FPWA Analysis

New York City’s fiscal year 2023 adopted budget achieves gains for human services

Total funding remains below last year levels amid falling federal funding

On June 13, 2022, the New York City Council passed its budget for fiscal year 2023. The adopted budget commendably restores a significant portion of the funding that was cut from the city’s human services agencies in the Mayor’s fiscal year 2023 executive budget. Increased human services funding accounts for nearly two-thirds of the total change between the executive and adopted budgets. The New York City Council deserves credit for fighting to restore human services funding for fiscal year 2023. At the same time, federal fiscal cliffs and looming budget gaps have resulted in lower total funding for human services.

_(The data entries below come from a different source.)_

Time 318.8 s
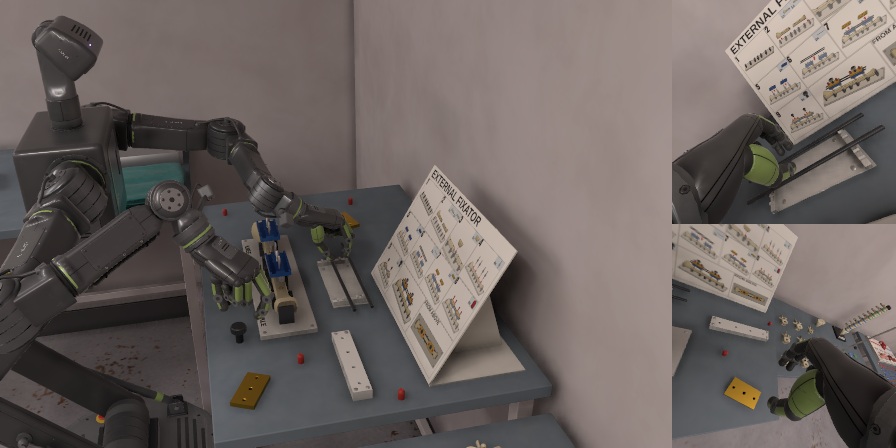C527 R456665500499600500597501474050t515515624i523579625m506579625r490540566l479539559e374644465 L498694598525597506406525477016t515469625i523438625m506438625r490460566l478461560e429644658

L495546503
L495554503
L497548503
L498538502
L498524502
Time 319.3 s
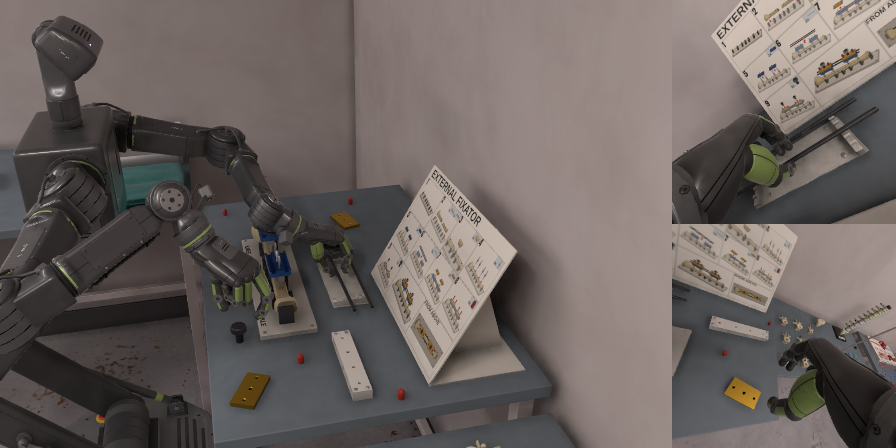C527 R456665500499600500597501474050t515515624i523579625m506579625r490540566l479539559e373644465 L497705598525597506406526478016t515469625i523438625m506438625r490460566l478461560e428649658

The Administration and Council must be vigilant that human services, which supported the New Yorkers hit hardest by the pandemic, remain fully funded amid these mounting pressures.

Restored funding, new initiatives

The adopted budget added $938.9 million to the human services funding proposed in the executive budget, pushing fiscal year 2023 human services funding above the level adopted by the 2022 budget. All eight human services agencies monitored by FPWA’s Federal Funds Tracker saw funding increases from the fiscal year between the executive and adopted budgets, with the largest gains for the Department of Social Services (DSS), Department of Youth and Community Development (DYCD), and Department of Health and Mental Hygiene (DOHMH).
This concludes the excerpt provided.